Tuning for Alignment, Constitutional Training, & Instruction Calibration.
TACTIC is a training library for three models in the CeSIA safety stack:
- a constitutional classifier — a LoRA-adapted causal LM + linear head that classifies a prompt into a 12-class harm taxonomy,
- a jailbreak classifier — the same backbone with a single sigmoid head that flags whether a prompt is a jailbreak attempt (binary), with per-technique loss logging, and
- a paraphraser — a LoRA fine-tuned causal LM that rewrites prompts while preserving intent ("reverse paraphrasing" / redaction), consumed by REDACT.
TACTIC is training-only.
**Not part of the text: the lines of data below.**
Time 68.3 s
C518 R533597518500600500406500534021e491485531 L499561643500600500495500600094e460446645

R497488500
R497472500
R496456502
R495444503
Inference (the Probe → Decode → Assess routine, vLLM/API
deployment) lives in a separate downstream library that consumes the weights and the
weight_frame.json calibration manifest produced here.
uv sync --extra dev # or: pip install -e ".[dev]"Both models share the same three explicit stages, driven by one Trainer:
from tactic import ClassifierTrainer, ClassifierTrainConfig, build_dataset
# 1. LOAD DATA — local file or any HuggingFace Hub dataset, same call
data = build_dataset("prompts.csv", text_column="prompt", label_column="category")
data = build_dataset("walledai/HarmBench", text_column="prompt",
label_column="category", split="train") # drop-in HF
# 2 & 3. LOAD MODEL & TRAIN
trainer = ClassifierTrainer(ClassifierTrainConfig(model_name="Qwen/Qwen3.5-0.8B"))
trainer.load_model()
trainer.fit(data)
trainer.save(push_to_hub=False)The jailbreak classifier mirrors this with build_jailbreak_dataset — the binary label is
derived from the dataset's shape (a populated jailbreak column means an augmented
attempt, label 1; a base prompt row is label 0), so no label column is needed:
from tactic import JailbreakTrainer, JailbreakTrainConfig
from tactic.data import build_jailbreak_dataset
data = build_jailbreak_dataset("centrepourlasecuriteia/constitution-input-augmented-dataset")
trainer = JailbreakTrainer(JailbreakTrainConfig(model_name="Qwen/Qwen3.5-0.8B"))
trainer.fit(data)The paraphraser mirrors this too:
from tactic import ParaphraserTrainer, ParaphraserTrainConfig, build_dataset
pairs = build_dataset("pairs.jsonl", input_column="prompt", target_column="paraphrase")
trainer = ParaphraserTrainer(ParaphraserTrainConfig(model_name="Qwen/Qwen3.5-0.8B"))
trainer.fit(pairs)End-to-end runnable examples are in notebooks/.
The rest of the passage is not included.